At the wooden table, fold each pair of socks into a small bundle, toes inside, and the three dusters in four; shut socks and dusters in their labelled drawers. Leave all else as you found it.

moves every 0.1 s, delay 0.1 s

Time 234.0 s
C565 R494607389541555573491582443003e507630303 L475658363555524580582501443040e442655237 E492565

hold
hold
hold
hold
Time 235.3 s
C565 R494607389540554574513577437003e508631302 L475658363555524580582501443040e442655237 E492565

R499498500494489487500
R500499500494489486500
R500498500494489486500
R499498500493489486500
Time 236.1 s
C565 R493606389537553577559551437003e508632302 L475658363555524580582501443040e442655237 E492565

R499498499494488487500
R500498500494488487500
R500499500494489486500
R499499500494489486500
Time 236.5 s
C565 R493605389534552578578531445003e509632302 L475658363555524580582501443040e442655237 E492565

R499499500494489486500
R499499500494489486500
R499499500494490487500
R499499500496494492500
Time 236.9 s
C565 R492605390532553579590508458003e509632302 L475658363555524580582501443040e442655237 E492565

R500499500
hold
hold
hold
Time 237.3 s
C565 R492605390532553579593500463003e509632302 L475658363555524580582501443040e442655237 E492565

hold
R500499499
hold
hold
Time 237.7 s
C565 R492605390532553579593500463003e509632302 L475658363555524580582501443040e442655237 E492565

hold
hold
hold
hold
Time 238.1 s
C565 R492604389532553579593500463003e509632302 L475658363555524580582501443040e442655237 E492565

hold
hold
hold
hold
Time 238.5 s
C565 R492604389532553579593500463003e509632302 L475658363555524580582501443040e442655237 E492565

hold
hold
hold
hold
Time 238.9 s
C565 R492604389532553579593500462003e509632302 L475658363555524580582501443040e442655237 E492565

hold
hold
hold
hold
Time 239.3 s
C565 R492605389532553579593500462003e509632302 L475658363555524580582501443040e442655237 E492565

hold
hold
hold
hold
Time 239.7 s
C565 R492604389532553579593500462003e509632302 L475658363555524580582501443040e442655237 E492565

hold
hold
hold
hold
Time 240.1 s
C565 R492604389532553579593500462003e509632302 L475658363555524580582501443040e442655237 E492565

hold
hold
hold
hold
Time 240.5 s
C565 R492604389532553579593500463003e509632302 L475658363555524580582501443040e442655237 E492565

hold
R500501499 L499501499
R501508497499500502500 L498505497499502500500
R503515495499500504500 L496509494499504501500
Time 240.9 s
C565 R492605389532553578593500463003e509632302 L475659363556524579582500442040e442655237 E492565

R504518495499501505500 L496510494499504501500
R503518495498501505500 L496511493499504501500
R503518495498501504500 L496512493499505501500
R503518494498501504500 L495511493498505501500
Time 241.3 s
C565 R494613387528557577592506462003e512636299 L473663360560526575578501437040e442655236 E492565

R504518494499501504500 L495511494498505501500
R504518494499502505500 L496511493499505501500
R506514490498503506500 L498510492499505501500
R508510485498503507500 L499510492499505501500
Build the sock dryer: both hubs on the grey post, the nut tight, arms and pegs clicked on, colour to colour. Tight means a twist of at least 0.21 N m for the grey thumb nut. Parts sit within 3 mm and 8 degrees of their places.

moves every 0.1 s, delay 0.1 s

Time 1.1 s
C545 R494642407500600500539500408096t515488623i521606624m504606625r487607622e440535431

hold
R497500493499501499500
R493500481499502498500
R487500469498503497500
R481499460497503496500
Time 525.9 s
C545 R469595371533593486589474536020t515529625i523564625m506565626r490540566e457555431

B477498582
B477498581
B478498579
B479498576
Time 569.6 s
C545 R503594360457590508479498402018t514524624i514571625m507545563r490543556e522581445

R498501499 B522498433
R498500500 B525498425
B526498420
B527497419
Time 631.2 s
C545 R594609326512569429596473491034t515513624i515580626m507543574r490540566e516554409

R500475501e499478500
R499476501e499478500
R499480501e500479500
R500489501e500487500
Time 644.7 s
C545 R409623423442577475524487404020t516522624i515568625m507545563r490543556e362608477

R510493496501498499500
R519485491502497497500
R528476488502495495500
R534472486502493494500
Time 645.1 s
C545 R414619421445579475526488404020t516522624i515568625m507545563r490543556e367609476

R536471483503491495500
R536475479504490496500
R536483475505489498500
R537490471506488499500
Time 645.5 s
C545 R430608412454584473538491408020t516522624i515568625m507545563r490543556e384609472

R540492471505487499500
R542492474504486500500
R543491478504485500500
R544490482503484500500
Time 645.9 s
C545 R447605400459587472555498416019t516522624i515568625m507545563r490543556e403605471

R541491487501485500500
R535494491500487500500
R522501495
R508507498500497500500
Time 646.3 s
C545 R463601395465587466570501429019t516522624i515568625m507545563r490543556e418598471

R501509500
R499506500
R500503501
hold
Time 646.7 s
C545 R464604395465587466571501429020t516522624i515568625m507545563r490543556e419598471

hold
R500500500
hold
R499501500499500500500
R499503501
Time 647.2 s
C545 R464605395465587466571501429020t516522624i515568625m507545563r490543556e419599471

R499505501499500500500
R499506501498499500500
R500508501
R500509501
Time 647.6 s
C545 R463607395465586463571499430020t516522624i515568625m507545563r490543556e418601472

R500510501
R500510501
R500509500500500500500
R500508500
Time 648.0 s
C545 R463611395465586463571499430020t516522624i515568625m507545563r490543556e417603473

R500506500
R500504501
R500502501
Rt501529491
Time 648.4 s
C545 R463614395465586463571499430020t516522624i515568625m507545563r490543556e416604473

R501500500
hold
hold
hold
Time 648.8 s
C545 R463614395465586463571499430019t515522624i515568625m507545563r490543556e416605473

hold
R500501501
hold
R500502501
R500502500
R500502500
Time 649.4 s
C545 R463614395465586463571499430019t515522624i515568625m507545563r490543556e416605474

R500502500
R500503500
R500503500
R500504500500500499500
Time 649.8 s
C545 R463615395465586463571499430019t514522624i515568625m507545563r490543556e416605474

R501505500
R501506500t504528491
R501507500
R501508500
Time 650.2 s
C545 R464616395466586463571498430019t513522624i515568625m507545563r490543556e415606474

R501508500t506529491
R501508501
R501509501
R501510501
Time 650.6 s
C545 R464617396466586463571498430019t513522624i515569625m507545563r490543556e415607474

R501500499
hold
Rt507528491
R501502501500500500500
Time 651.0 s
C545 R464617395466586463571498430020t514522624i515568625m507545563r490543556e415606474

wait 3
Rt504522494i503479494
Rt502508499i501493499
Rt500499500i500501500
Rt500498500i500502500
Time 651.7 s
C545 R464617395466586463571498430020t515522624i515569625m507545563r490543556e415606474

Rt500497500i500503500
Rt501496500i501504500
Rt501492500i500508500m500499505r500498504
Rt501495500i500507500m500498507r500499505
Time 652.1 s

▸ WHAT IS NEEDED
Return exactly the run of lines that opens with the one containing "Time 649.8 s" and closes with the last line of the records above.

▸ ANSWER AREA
Time 649.8 s
C545 R463615395465586463571499430019t514522624i515568625m507545563r490543556e416605474

R501505500
R501506500t504528491
R501507500
R501508500
Time 650.2 s
C545 R464616395466586463571498430019t513522624i515568625m507545563r490543556e415606474

R501508500t506529491
R501508501
R501509501
R501510501
Time 650.6 s
C545 R464617396466586463571498430019t513522624i515569625m507545563r490543556e415607474

R501500499
hold
Rt507528491
R501502501500500500500
Time 651.0 s
C545 R464617395466586463571498430020t514522624i515568625m507545563r490543556e415606474

wait 3
Rt504522494i503479494
Rt502508499i501493499
Rt500499500i500501500
Rt500498500i500502500
Time 651.7 s
C545 R464617395466586463571498430020t515522624i515569625m507545563r490543556e415606474

Rt500497500i500503500
Rt501496500i501504500
Rt501492500i500508500m500499505r500498504
Rt501495500i500507500m500498507r500499505
Time 652.1 s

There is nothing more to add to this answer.